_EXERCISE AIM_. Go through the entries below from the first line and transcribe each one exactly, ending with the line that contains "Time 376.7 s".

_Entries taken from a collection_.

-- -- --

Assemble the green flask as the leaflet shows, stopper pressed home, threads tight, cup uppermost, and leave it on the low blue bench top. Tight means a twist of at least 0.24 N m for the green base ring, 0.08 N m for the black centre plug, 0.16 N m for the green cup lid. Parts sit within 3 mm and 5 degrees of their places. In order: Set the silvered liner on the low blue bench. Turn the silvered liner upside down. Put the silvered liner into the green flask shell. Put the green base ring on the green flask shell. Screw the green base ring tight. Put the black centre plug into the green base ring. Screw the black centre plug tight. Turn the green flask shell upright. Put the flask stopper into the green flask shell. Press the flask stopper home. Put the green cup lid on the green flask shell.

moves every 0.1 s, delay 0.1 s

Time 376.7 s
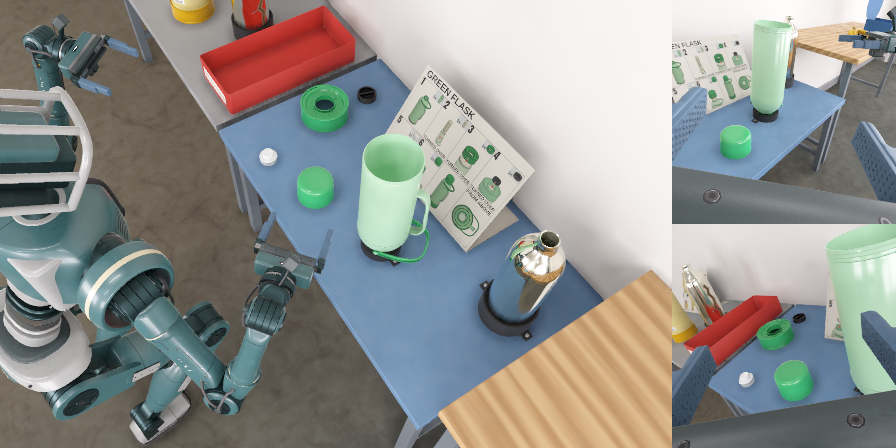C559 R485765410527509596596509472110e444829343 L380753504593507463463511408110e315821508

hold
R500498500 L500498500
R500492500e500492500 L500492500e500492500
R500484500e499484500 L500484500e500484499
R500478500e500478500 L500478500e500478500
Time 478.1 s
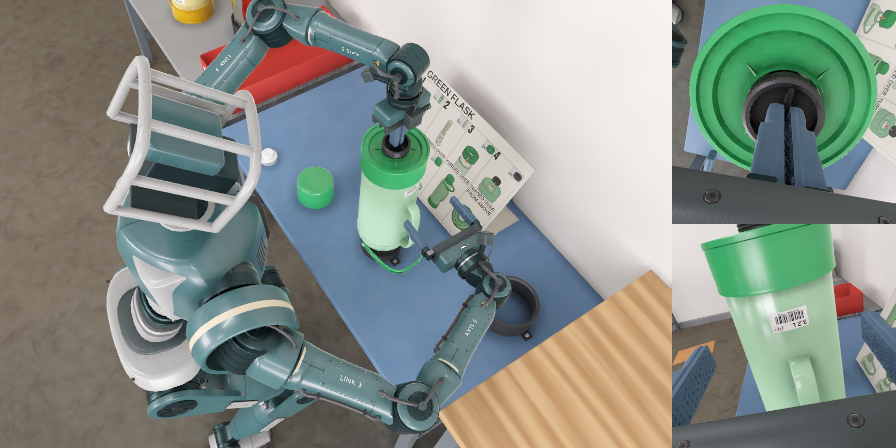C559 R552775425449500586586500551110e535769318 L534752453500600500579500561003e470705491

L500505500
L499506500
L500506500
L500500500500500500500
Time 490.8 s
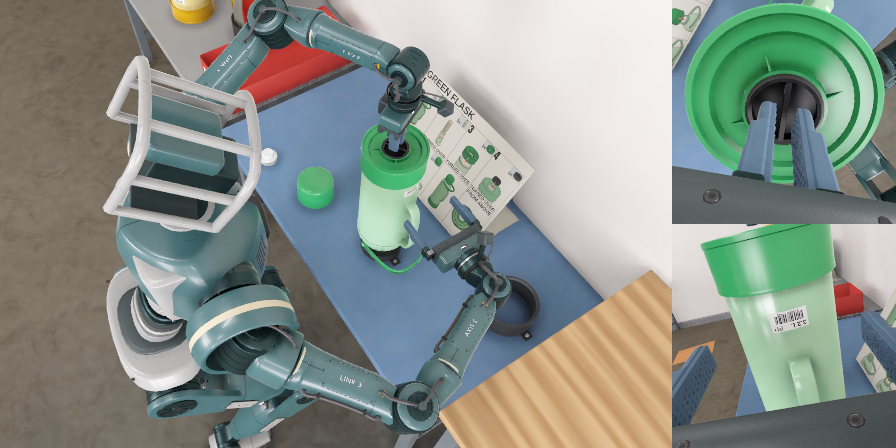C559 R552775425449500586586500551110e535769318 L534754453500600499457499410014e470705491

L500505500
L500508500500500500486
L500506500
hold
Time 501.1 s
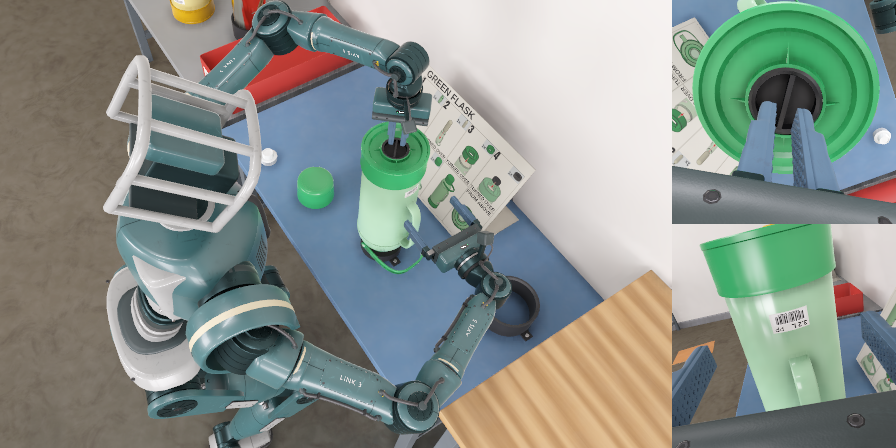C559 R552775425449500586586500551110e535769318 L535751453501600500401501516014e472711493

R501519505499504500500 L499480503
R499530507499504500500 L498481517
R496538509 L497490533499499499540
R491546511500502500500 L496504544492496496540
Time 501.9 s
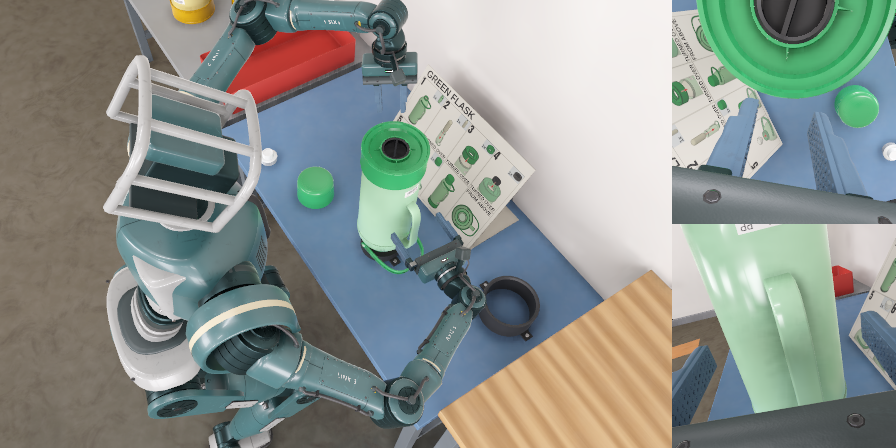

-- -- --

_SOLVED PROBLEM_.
Assemble the green flask as the leaflet shows, stopper pressed home, threads tight, cup uppermost, and leave it on the low blue bench top. Tight means a twist of at least 0.24 N m for the green base ring, 0.08 N m for the black centre plug, 0.16 N m for the green cup lid. Parts sit within 3 mm and 5 degrees of their places. In order: Set the silvered liner on the low blue bench. Turn the silvered liner upside down. Put the silvered liner into the green flask shell. Put the green base ring on the green flask shell. Screw the green base ring tight. Put the black centre plug into the green base ring. Screw the black centre plug tight. Turn the green flask shell upright. Put the flask stopper into the green flask shell. Press the flask stopper home. Put the green cup lid on the green flask shell.

moves every 0.1 s, delay 0.1 s

Time 376.7 s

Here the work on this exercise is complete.